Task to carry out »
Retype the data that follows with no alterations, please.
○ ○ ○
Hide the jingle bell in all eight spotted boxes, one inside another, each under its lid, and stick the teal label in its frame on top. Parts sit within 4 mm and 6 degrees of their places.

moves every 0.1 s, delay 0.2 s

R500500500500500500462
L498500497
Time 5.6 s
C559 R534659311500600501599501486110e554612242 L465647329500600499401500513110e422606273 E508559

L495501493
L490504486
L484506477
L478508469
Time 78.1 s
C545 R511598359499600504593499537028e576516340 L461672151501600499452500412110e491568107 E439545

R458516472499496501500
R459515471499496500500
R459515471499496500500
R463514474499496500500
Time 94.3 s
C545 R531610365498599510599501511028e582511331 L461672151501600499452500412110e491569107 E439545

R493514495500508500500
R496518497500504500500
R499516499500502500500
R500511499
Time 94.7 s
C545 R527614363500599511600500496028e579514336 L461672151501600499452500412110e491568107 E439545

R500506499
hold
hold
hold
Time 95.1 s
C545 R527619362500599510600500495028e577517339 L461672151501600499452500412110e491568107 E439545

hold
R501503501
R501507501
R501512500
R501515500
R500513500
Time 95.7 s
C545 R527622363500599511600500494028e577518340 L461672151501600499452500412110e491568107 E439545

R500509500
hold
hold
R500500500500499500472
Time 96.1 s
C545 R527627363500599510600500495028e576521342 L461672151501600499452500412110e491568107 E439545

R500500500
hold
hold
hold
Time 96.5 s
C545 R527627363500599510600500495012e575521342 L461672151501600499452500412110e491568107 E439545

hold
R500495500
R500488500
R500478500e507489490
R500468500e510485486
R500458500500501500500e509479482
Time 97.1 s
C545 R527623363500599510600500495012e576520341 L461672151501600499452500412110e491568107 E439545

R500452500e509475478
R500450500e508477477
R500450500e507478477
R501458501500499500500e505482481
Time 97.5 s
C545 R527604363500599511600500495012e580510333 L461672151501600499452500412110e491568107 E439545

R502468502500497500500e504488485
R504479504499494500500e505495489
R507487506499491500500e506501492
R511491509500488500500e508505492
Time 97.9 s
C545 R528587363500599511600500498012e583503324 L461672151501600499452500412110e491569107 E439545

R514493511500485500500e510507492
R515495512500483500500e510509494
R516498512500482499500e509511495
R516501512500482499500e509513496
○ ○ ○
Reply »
Hide the jingle bell in all eight spotted boxes, one inside another, each under its lid, and stick the teal label in its frame on top. Parts sit within 4 mm and 6 degrees of their places.

moves every 0.1 s, delay 0.2 s

R500500500500500500462
L498500497
Time 5.6 s
C559 R534659311500600501599501486110e554612242 L465647329500600499401500513110e422606273 E508559

L495501493
L490504486
L484506477
L478508469
Time 78.1 s
C545 R511598359499600504593499537028e576516340 L461672151501600499452500412110e491568107 E439545

R458516472499496501500
R459515471499496500500
R459515471499496500500
R463514474499496500500
Time 94.3 s
C545 R531610365498599510599501511028e582511331 L461672151501600499452500412110e491569107 E439545

R493514495500508500500
R496518497500504500500
R499516499500502500500
R500511499
Time 94.7 s
C545 R527614363500599511600500496028e579514336 L461672151501600499452500412110e491568107 E439545

R500506499
hold
hold
hold
Time 95.1 s
C545 R527619362500599510600500495028e577517339 L461672151501600499452500412110e491568107 E439545

hold
R501503501
R501507501
R501512500
R501515500
R500513500
Time 95.7 s
C545 R527622363500599511600500494028e577518340 L461672151501600499452500412110e491568107 E439545

R500509500
hold
hold
R500500500500499500472
Time 96.1 s
C545 R527627363500599510600500495028e576521342 L461672151501600499452500412110e491568107 E439545

R500500500
hold
hold
hold
Time 96.5 s
C545 R527627363500599510600500495012e575521342 L461672151501600499452500412110e491568107 E439545

hold
R500495500
R500488500
R500478500e507489490
R500468500e510485486
R500458500500501500500e509479482
Time 97.1 s
C545 R527623363500599510600500495012e576520341 L461672151501600499452500412110e491568107 E439545

R500452500e509475478
R500450500e508477477
R500450500e507478477
R501458501500499500500e505482481
Time 97.5 s
C545 R527604363500599511600500495012e580510333 L461672151501600499452500412110e491568107 E439545

R502468502500497500500e504488485
R504479504499494500500e505495489
R507487506499491500500e506501492
R511491509500488500500e508505492
Time 97.9 s
C545 R528587363500599511600500498012e583503324 L461672151501600499452500412110e491569107 E439545

R514493511500485500500e510507492
R515495512500483500500e510509494
R516498512500482499500e509511495
R516501512500482499500e509513496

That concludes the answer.